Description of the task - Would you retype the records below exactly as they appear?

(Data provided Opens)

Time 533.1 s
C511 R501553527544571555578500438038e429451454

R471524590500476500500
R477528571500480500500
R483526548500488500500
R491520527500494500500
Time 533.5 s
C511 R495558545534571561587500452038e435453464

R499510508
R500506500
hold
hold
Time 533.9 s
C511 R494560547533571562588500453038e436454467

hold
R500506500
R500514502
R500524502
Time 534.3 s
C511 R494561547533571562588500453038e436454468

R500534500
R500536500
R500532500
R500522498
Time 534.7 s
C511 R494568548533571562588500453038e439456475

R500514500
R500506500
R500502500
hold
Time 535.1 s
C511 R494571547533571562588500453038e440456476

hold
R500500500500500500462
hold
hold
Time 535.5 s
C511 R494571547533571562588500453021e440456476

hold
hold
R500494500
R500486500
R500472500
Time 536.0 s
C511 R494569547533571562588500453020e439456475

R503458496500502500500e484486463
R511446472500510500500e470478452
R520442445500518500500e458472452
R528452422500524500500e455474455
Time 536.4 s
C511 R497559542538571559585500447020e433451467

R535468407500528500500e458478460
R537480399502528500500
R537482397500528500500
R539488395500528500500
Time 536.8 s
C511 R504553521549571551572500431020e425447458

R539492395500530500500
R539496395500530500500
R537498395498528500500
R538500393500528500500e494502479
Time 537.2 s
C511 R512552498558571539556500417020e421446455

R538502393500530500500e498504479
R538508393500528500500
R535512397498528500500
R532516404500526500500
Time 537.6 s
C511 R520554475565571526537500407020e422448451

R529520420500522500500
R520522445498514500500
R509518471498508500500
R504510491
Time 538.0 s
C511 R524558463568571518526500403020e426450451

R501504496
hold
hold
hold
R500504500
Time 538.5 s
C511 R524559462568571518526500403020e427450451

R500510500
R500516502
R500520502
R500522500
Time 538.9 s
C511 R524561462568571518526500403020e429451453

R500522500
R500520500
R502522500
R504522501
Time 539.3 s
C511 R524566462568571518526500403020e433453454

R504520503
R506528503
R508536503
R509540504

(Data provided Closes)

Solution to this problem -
Time 533.1 s
C511 R501553527544571555578500438038e429451454

R471524590500476500500
R477528571500480500500
R483526548500488500500
R491520527500494500500
Time 533.5 s
C511 R495558545534571561587500452038e435453464

R499510508
R500506500
hold
hold
Time 533.9 s
C511 R494560547533571562588500453038e436454467

hold
R500506500
R500514502
R500524502
Time 534.3 s
C511 R494561547533571562588500453038e436454468

R500534500
R500536500
R500532500
R500522498
Time 534.7 s
C511 R494568548533571562588500453038e439456475

R500514500
R500506500
R500502500
hold
Time 535.1 s
C511 R494571547533571562588500453038e440456476

hold
R500500500500500500462
hold
hold
Time 535.5 s
C511 R494571547533571562588500453021e440456476

hold
hold
R500494500
R500486500
R500472500
Time 536.0 s
C511 R494569547533571562588500453020e439456475

R503458496500502500500e484486463
R511446472500510500500e470478452
R520442445500518500500e458472452
R528452422500524500500e455474455
Time 536.4 s
C511 R497559542538571559585500447020e433451467

R535468407500528500500e458478460
R537480399502528500500
R537482397500528500500
R539488395500528500500
Time 536.8 s
C511 R504553521549571551572500431020e425447458

R539492395500530500500
R539496395500530500500
R537498395498528500500
R538500393500528500500e494502479
Time 537.2 s
C511 R512552498558571539556500417020e421446455

R538502393500530500500e498504479
R538508393500528500500
R535512397498528500500
R532516404500526500500
Time 537.6 s
C511 R520554475565571526537500407020e422448451

R529520420500522500500
R520522445498514500500
R509518471498508500500
R504510491
Time 538.0 s
C511 R524558463568571518526500403020e426450451

R501504496
hold
hold
hold
R500504500
Time 538.5 s
C511 R524559462568571518526500403020e427450451

R500510500
R500516502
R500520502
R500522500
Time 538.9 s
C511 R524561462568571518526500403020e429451453

R500522500
R500520500
R502522500
R504522501
Time 539.3 s
C511 R524566462568571518526500403020e433453454

R504520503
R506528503
R508536503
R509540504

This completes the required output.